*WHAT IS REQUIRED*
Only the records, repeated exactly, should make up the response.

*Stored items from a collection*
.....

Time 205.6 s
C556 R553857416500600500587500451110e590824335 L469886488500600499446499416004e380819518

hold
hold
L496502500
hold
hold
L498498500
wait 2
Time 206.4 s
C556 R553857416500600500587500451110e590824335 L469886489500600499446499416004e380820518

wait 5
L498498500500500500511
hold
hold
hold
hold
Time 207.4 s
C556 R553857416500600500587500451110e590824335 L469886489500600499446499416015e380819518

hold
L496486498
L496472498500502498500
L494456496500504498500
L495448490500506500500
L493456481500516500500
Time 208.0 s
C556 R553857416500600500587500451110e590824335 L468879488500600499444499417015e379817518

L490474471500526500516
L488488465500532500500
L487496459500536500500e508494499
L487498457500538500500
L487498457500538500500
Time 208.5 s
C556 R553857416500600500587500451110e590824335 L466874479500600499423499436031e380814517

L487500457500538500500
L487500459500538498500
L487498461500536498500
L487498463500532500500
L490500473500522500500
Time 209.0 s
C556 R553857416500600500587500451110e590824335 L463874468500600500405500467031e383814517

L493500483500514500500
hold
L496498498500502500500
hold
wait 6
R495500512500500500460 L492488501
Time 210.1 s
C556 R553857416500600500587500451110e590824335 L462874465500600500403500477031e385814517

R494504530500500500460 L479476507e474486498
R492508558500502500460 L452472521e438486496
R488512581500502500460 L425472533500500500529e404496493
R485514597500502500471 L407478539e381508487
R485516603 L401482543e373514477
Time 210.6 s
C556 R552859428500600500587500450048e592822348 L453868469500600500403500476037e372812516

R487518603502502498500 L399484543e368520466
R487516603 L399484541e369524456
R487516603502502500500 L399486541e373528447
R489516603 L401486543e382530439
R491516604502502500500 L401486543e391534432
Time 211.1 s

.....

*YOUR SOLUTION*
Time 205.6 s
C556 R553857416500600500587500451110e590824335 L469886488500600499446499416004e380819518

hold
hold
L496502500
hold
hold
L498498500
wait 2
Time 206.4 s
C556 R553857416500600500587500451110e590824335 L469886489500600499446499416004e380820518

wait 5
L498498500500500500511
hold
hold
hold
hold
Time 207.4 s
C556 R553857416500600500587500451110e590824335 L469886489500600499446499416015e380819518

hold
L496486498
L496472498500502498500
L494456496500504498500
L495448490500506500500
L493456481500516500500
Time 208.0 s
C556 R553857416500600500587500451110e590824335 L468879488500600499444499417015e379817518

L490474471500526500516
L488488465500532500500
L487496459500536500500e508494499
L487498457500538500500
L487498457500538500500
Time 208.5 s
C556 R553857416500600500587500451110e590824335 L466874479500600499423499436031e380814517

L487500457500538500500
L487500459500538498500
L487498461500536498500
L487498463500532500500
L490500473500522500500
Time 209.0 s
C556 R553857416500600500587500451110e590824335 L463874468500600500405500467031e383814517

L493500483500514500500
hold
L496498498500502500500
hold
wait 6
R495500512500500500460 L492488501
Time 210.1 s
C556 R553857416500600500587500451110e590824335 L462874465500600500403500477031e385814517

R494504530500500500460 L479476507e474486498
R492508558500502500460 L452472521e438486496
R488512581500502500460 L425472533500500500529e404496493
R485514597500502500471 L407478539e381508487
R485516603 L401482543e373514477
Time 210.6 s
C556 R552859428500600500587500450048e592822348 L453868469500600500403500476037e372812516

R487518603502502498500 L399484543e368520466
R487516603 L399484541e369524456
R487516603502502500500 L399486541e373528447
R489516603 L401486543e382530439
R491516604502502500500 L401486543e391534432
Time 211.1 s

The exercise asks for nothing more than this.